主要介绍根据如下六个步骤,开展具体排查:

  1. CPU域调试,观察报错信息;
  2. Matmul Tiling是否有修改,修改是否合理;
  3. 算子隐藏Vector计算,仅调用Matmul API,算子功能是否正确;
  4. 单核执行,算子功能是否正确;
  5. 排查Matmul API的使用是否正确;
  6. 用于算子调测的golden脚本是否正确。

CPU域调试,观察报错信息

在完成算子代码的开发后,在CPU域调试时,若编译或执行报错,日志中一般会有明显的报错信息。根据报错信息的提示内容,通常可以快速定位到问题所对应的代码位置。这种方法尤其对DataCopy参数设置错误导致的地址越界、算子Tiling参数设置不正确、其他内存越界访问等基础参数的使用问题,可以快速定位到具体原因。

以下为matmul算子核函数的代码片段。

extern "C" __global__ __aicore__ void matmul_custom(GM_ADDR a, GM_ADDR b, GM_ADDR c, GM_ADDR workspace, GM_ADDR tilingGm) 
{ 
    using A_T = half; 
    using B_T = half; 
    using C_T = float; 
  
    AscendC::TPipe pipe; 
    TCubeTiling tiling; 
    CopyTiling(&tiling, tilingGm); 
  
    AscendC::GlobalTensor<A_T> aGlobal; 
    AscendC::GlobalTensor<B_T> bGlobal; 
    AscendC::GlobalTensor<C_T> cGlobal; 
    aGlobal.SetGlobalBuffer(reinterpret_cast<__gm__ A_T *>(a), tiling.M * tiling.Ka); 
    bGlobal.SetGlobalBuffer(reinterpret_cast<__gm__ B_T *>(b), tiling.Ka * tiling.N); 
    cGlobal.SetGlobalBuffer(reinterpret_cast<__gm__ C_T *>(c), tiling.M * tiling.N); 
  
    int offsetA = 0; 
    int offsetB = 0; 
    int offsetC = 0; 
    bool isTransA = false; 
    bool isTransB = true; 
  
    int tailM = 0; 
    int tailN = 0; 
    CalcGMOffset(GetBlockIdx(), tiling, offsetA, offsetB, offsetC, tailM, tailN, isTransA, isTransB); 
  
    auto gmA = aGlobal[offsetA]; 
    auto gmB = bGlobal[offsetB]; 
    auto gmC = cGlobal[offsetC]; 
  
    Matmul<MatmulType<AscendC::TPosition::GM, CubeFormat::ND, A_T>, 
           MatmulType<AscendC::TPosition::GM, CubeFormat::ND, B_T>, 
           MatmulType<AscendC::TPosition::GM, CubeFormat::ND, C_T>> mm; 
    REGIST_MATMUL_OBJ(&pipe, GetSysWorkSpacePtr(), mm, &tiling); 
 
    mm.SetTensorA(gmA, isTransA); 
    mm.SetTensorB(gmB, isTransB); 
    mm.SetTail(tailM, tailN); 
    mm.IterateAll(gmC); 
    mm.End(); 
}

本案例中的算子有精度问题,于是使用CPU调测该算子功能,CPU运行后,根据报错信息提示的矩阵B的transpose未定义,查看矩阵B的相关设置代码,发现Matmul对象定义时未设置矩阵B的B_TYPE::isTrans,而SetTensorB接口设置了isTransB = true,导致执行报错。
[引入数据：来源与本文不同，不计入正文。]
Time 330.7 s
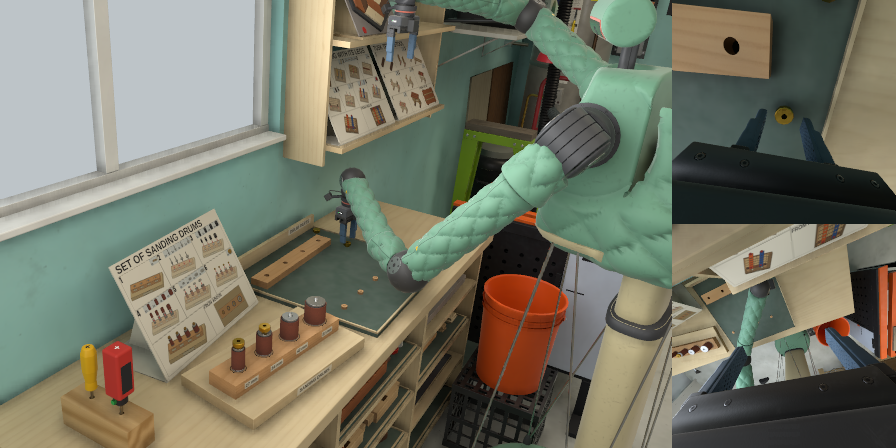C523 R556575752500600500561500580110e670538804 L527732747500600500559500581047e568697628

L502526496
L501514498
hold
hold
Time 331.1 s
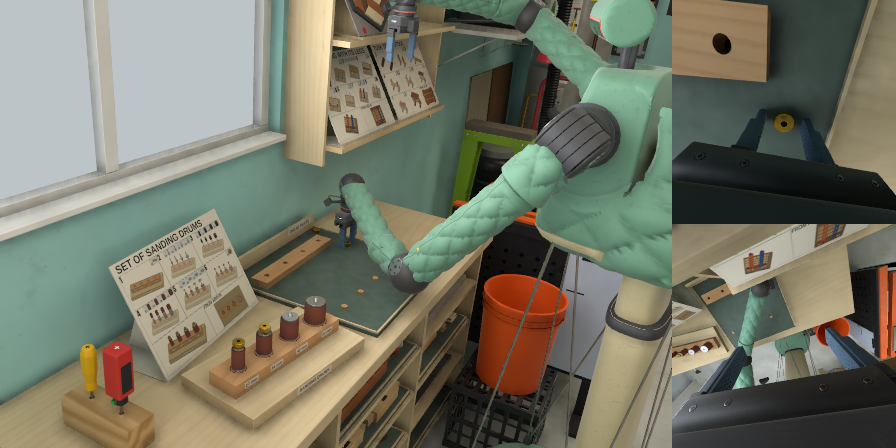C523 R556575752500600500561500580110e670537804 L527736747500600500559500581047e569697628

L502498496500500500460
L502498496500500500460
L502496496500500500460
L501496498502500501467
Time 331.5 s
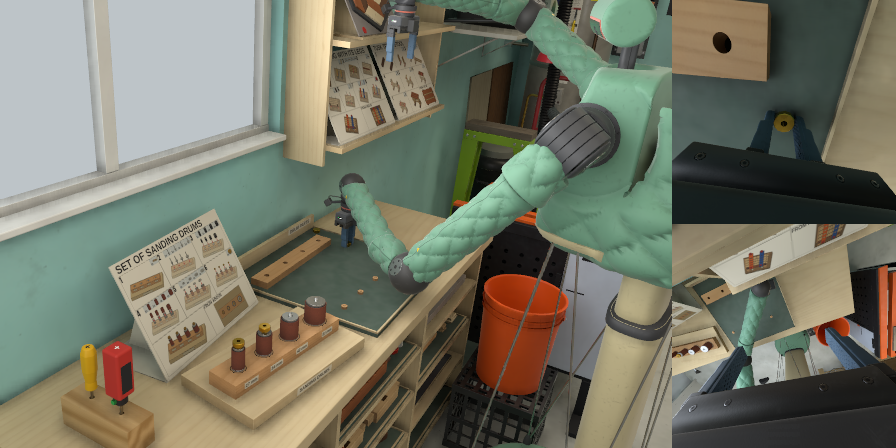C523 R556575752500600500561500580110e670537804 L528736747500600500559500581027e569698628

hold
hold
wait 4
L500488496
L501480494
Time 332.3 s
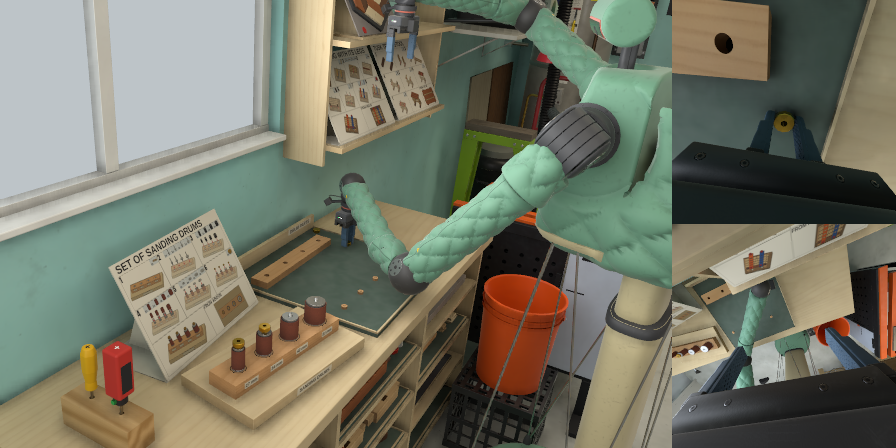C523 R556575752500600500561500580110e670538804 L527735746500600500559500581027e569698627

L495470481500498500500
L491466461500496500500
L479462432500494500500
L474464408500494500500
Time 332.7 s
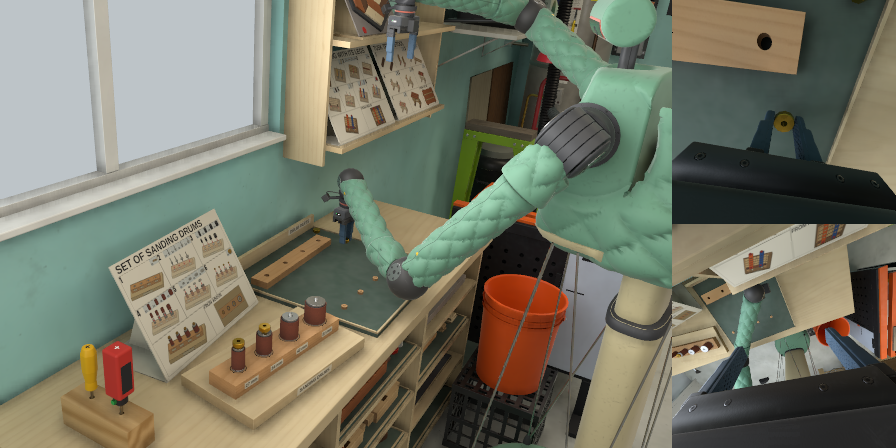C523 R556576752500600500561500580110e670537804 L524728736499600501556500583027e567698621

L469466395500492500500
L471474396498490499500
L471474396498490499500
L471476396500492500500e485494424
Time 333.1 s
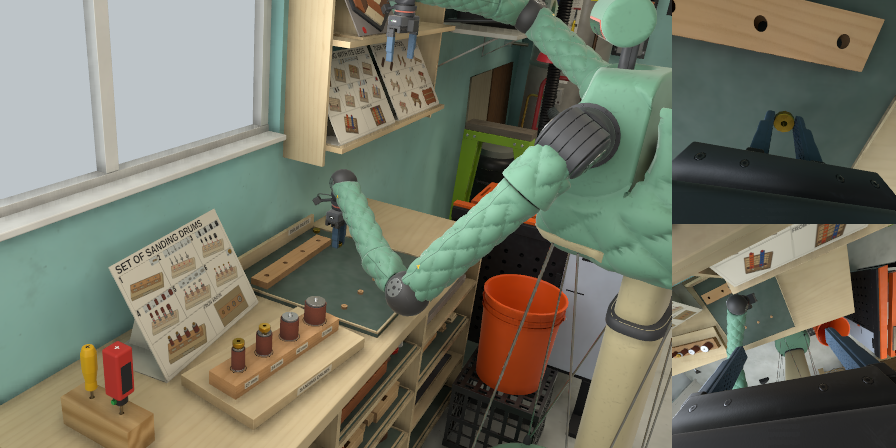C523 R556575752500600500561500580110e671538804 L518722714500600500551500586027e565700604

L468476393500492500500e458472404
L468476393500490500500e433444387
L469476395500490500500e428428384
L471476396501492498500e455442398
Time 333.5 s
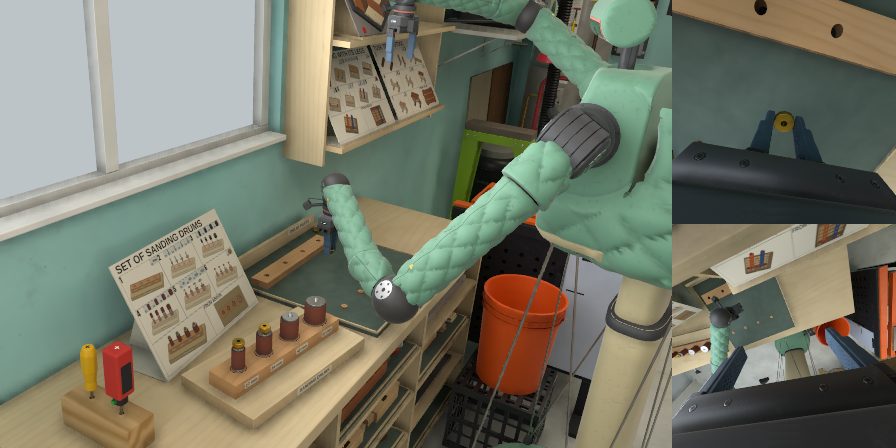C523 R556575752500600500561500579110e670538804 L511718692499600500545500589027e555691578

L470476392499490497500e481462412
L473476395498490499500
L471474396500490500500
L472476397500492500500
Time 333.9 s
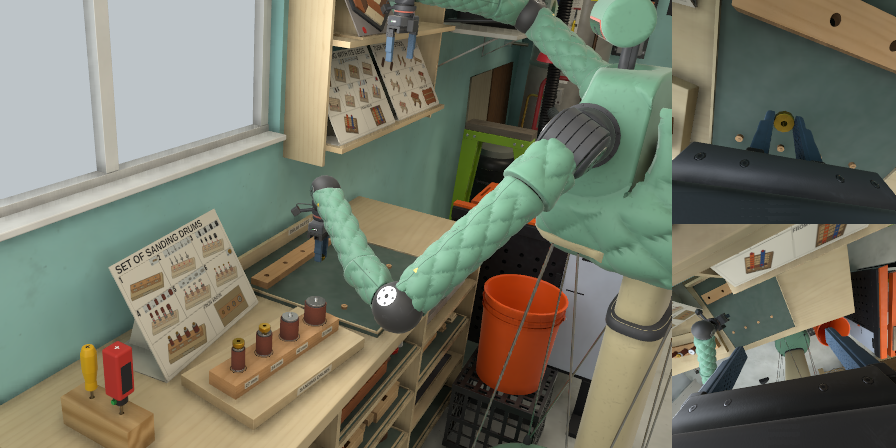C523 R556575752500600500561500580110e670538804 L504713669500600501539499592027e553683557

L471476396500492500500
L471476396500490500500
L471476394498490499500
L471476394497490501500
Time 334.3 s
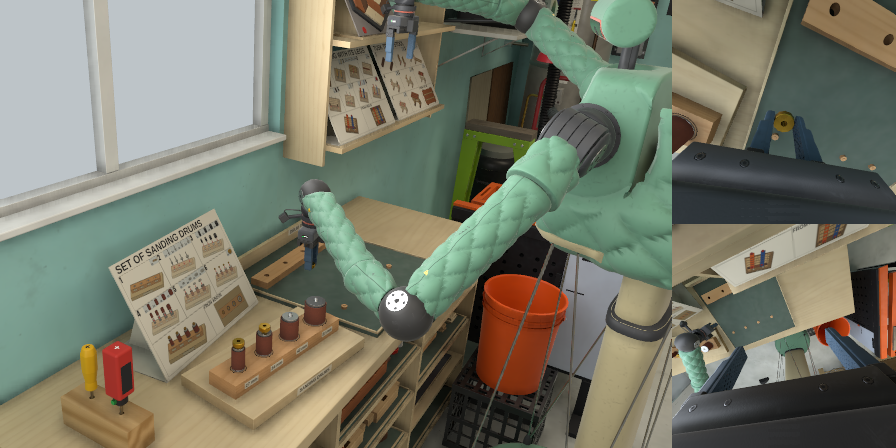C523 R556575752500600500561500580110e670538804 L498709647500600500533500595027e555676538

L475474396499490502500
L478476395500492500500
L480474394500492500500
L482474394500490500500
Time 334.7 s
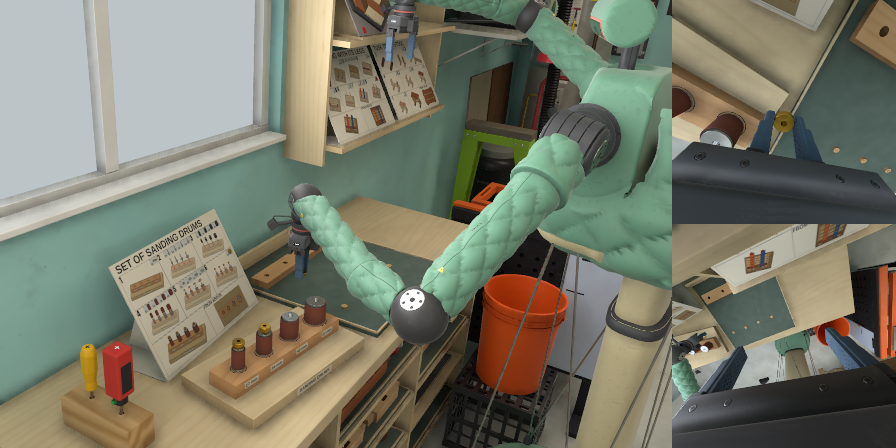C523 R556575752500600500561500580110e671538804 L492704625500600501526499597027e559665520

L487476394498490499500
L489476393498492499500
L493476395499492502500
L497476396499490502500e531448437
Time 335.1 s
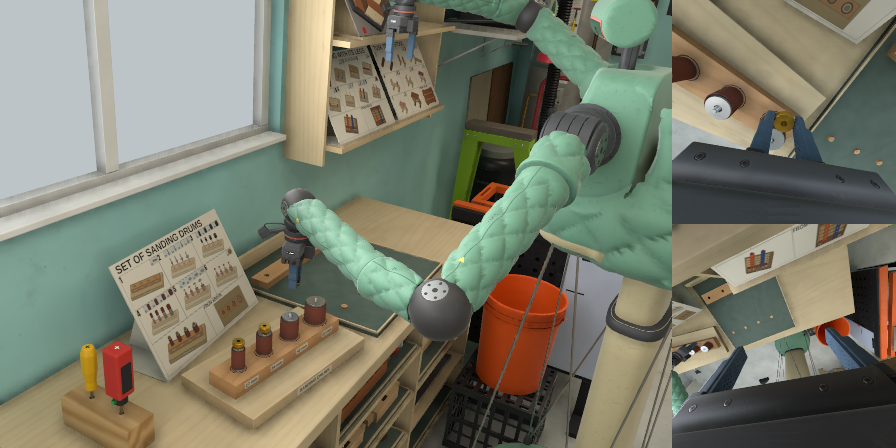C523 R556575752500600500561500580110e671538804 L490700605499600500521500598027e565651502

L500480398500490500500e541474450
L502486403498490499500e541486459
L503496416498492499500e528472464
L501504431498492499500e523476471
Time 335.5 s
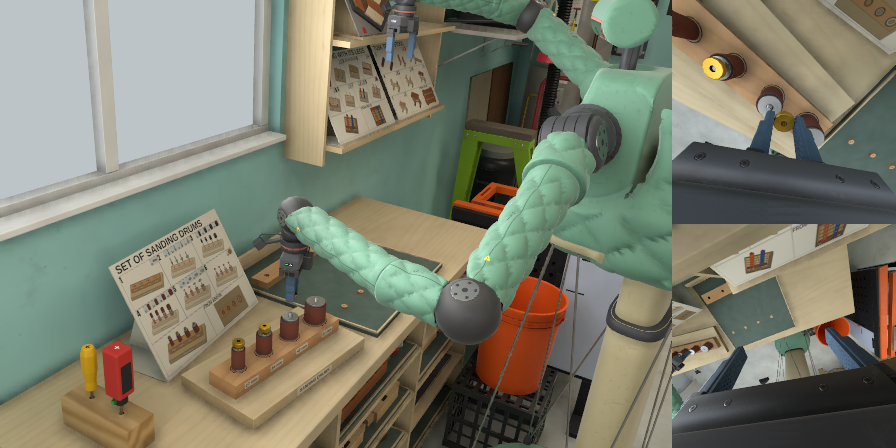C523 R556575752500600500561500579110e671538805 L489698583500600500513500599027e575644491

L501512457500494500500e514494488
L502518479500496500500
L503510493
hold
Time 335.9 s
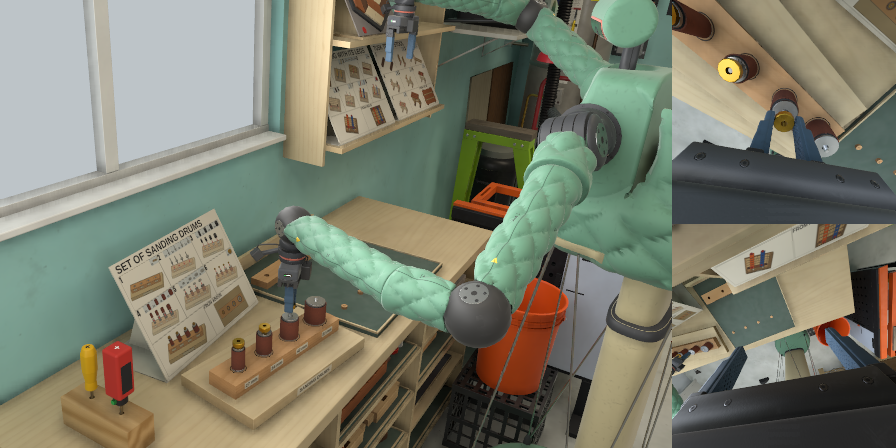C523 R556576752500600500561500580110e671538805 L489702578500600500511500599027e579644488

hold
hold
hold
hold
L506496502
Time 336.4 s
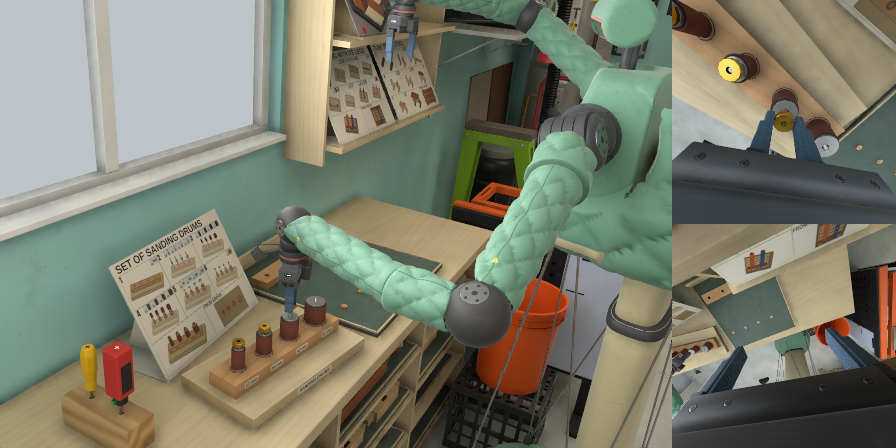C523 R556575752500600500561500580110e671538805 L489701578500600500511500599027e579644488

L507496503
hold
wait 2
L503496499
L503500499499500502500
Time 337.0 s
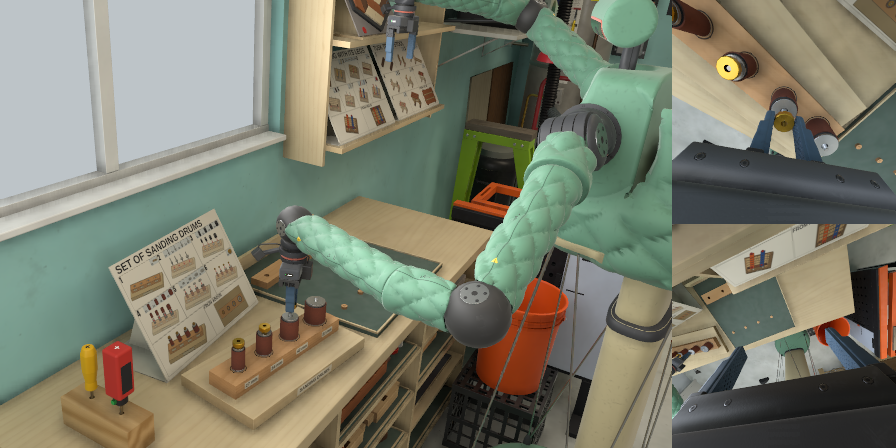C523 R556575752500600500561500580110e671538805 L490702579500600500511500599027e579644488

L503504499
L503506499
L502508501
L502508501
所以,此问题的根因为SetTensorB设置的isTransB值与B_TYPE不符。

[ASSERT] /home/cma/Ascend/CANN-7.5/x86_64-linux/ascendc/include/highlevel_api/lib/matmul/matmul_client.h:268: Assertion `isTransposeB <= B_TYPE::isTrans && "It is not allowed to do B transpose when matmul B transpose is not defined."' 
[ASSERT] /home/cma/Ascend/CANN-7.5/x86_64-linux/ascendc/include/highlevel_api/lib/matmul/matmul_client.h:268: Assertion `isTransposeB <= B_TYPE::isTrans && "It is not allowed to do B transpose when matmul B transpose is not defined."' 
[ERROR][AIV_1][pid 1010818] error happened! ========= 
SIGABRT Signal (Abort Signal from abort) catched, backtrace info: 
[#0] 0x0000000000009cd2: Handler(int) at /home/cma/Ascend/latest/tools/tikicpulib/lib/include/kern_fwk.h:106 
[#1] 0x00000000000060b7: main at /home/cma/samples/Precision_Check_Guide/samples-master/operator/MatmulCustomSample/KernelLaunch/MatmulInvocationNeo-cpu_check/main.cpp:50 (discriminator 126) 
[#2] 0x00000000000086de: _start at ??:? 
 
[ERROR][AIV_0][pid 1010817] error happened! ========= 
SIGABRT Signal (Abort Signal from abort) catched, backtrace info: 
[#0] 0x0000000000009cd2: Handler(int) at /home/cma/Ascend/latest/tools/tikicpulib/lib/include/kern_fwk.h:106 
[#1] 0x00000000000060b7: main at /home/cma/samples/Precision_Check_Guide/samples-master/operator/MatmulCustomSample/KernelLaunch/MatmulInvocationNeo-cpu_check/main.cpp:50 (discriminator 126) 
[#2] 0x00000000000086de: _start at ??:?

Matmul Tiling是否有修改,修改是否合理

一般含有Matmul的算子Tiling实现中,Matmul Tiling的结构体TCubeTiling,通过调用GetTiling接口返回,这时这组Tiling值是合法的。某些情况下,用户自定义了一组TCubeTiling参数值,或者,基于GetTiling接口返回的TCubeTiling,自行修改了其中的部分Tiling值,这样的修改需要满足参数间的制约条件。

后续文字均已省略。